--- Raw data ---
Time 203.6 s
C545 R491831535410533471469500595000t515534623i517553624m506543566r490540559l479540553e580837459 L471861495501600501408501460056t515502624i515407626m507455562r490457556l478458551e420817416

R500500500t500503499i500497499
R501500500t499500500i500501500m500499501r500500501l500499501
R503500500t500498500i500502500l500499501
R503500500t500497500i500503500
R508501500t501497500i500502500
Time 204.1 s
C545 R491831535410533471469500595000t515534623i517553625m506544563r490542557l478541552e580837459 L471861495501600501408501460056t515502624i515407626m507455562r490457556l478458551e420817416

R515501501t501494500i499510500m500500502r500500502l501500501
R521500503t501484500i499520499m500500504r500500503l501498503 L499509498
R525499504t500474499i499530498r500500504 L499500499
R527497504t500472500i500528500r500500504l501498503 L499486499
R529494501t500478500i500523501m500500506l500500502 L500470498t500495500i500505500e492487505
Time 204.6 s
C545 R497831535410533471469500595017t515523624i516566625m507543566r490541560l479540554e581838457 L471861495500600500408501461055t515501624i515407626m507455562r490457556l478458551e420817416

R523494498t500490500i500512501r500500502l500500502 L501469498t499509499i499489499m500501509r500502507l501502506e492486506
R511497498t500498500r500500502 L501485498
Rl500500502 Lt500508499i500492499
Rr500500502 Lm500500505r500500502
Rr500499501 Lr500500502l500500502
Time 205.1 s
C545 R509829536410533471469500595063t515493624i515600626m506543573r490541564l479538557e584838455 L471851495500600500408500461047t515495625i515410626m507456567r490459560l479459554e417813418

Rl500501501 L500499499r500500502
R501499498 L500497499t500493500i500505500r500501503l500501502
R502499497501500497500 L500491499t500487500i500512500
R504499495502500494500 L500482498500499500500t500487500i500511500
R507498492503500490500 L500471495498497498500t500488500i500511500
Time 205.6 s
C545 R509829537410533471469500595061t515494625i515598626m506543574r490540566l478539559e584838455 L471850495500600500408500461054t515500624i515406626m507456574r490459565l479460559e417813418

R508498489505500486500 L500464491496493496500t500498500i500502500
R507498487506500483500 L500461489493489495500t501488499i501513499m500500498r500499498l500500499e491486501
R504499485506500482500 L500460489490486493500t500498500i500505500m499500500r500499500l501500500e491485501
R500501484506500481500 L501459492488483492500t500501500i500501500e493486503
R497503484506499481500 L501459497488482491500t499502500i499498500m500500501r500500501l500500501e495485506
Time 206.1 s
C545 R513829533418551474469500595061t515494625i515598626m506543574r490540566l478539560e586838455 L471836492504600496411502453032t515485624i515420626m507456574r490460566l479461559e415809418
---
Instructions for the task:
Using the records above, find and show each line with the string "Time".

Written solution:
Time 203.6 s
Time 204.1 s
Time 204.6 s
Time 205.1 s
Time 205.6 s
Time 206.1 s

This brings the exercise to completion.